Yeah. I'd say, yes, we are happy with the patients we're enrolling. You know, we do take very seriously, you know, trying to make the quality of the study as high as it possibly can be. In the LUCIDITY trial, there is a run-in period, so patients have to have at least an event a week during a three-week run-in before they're able to be eligible for the study. We also do a kinda central sign-off. You know, Amylyx has to sign off on every participant entering the study. Again, we do that to make sure that these are good study participants that are gonna, you know, be good for the LUCIDITY study. In terms of baseline characteristics, it's a good question. We haven't, you know, decided yet.
There is a pretty quick turnaround, though, on this study, right? It's a 16-week study. You know, you may end up in a situation by the time you put out baseline characteristics, you might be putting out data. We're kind of evaluating if that's useful for people or, you know, if it's better to just put out data and not, you know, create confusion. Yeah, I'd say we're quite excited about the study. You know, I think as Justin said, you know, building off of five prior trials, all of which showed high significance on, you know, glucose, insulin, you know, hypoglycemic events, these outcomes, you know, we certainly go in, you know, feeling good about, you know, about the readout.
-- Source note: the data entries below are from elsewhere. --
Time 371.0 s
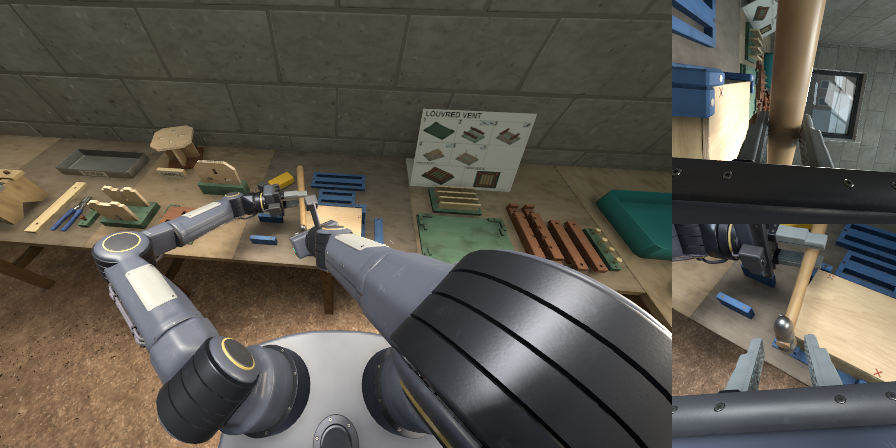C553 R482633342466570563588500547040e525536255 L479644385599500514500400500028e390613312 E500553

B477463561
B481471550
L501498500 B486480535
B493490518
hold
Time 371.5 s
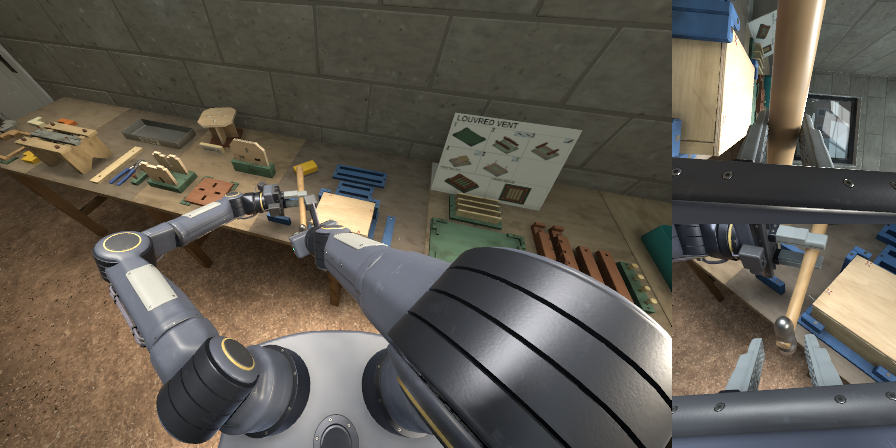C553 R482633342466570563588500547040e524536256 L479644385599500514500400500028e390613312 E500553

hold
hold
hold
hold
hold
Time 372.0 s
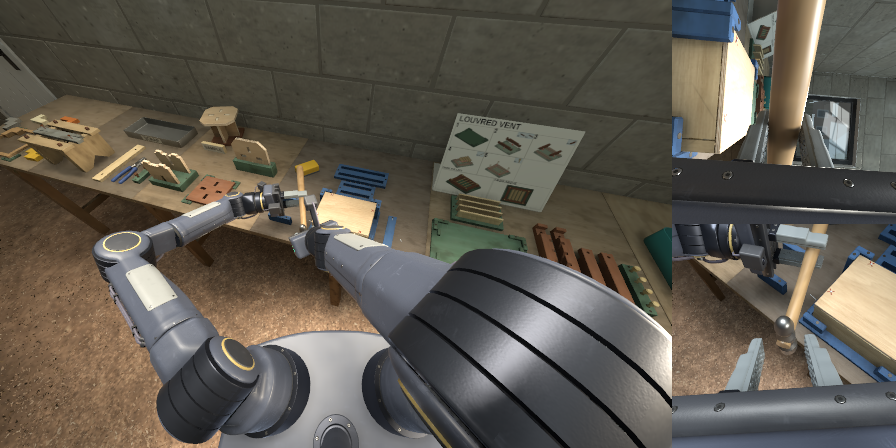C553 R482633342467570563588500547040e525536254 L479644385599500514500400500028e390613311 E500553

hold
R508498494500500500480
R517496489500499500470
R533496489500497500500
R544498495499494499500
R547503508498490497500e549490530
Obviously, you mentioned that the phase III study is a little bit longer than the phase IIs. I guess, can you kinda walk through that a little bit and why that was the case? You know, sometimes in trials like this where diet does play a role in kind of patient symptoms, if a patient's feeling good on your drug, which hopefully that's the goal, you know, they might not be as disciplined in kind of what they're eating as time goes on. I guess anything in the study to make sure that doesn't happen.
I'll probably just underscore a lot of the points that Josh was just making. With the prior successful studies, the goal here is to change as little as possible and to be very consistent in the study conduct. You know, included in those trials were, you know, diet, dietary management, and there are still the very statistically significant and clinically meaningful reductions in hypoglycemia. It speaks to also why historically there hasn't really been a placebo effect in PBH. You know, in some areas of medicine, you know, for example, diabetes, you know, dietary management can be difficult because people don't really know, you know, their blood glucose is elevated fine, but like, you know, to what degree. This is very symptomatic.
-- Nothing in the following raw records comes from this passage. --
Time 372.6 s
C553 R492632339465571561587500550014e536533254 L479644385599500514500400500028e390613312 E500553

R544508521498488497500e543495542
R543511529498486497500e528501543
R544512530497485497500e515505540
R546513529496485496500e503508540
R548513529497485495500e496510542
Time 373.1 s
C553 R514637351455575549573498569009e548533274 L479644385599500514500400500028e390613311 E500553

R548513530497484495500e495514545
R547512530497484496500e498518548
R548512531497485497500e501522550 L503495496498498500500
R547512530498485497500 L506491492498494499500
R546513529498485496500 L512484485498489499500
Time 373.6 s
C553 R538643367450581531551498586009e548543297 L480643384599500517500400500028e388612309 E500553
If people have dietary excursions, they have severe traumatic events, so they're very unlikely to deviate too much from their general lifestyle practices. Now we still train at the start of the study. We retrain at every study visit on the medical nutrition therapy. It's, you know, something that we definitely pay close attention to. But people coming into the study generally are already on the diet. They're already kinda in their routines, exactly. That's why I would say, you know, the probably most important point that we don't expect too much in the way of excursions.
Going back to the first phase I study, the kind of eureka moment, as I was saying, even with a very strong trigger, you know, 75 grams of sugar, avexitide was still able to prevent hypoglycemic events. I think it also speaks to, we really believe that the mechanism of PBH is this GLP-1 bolus. If you can block that GLP-1 bolus, then you'll prevent this sort of hyperreactive hypoglycemia.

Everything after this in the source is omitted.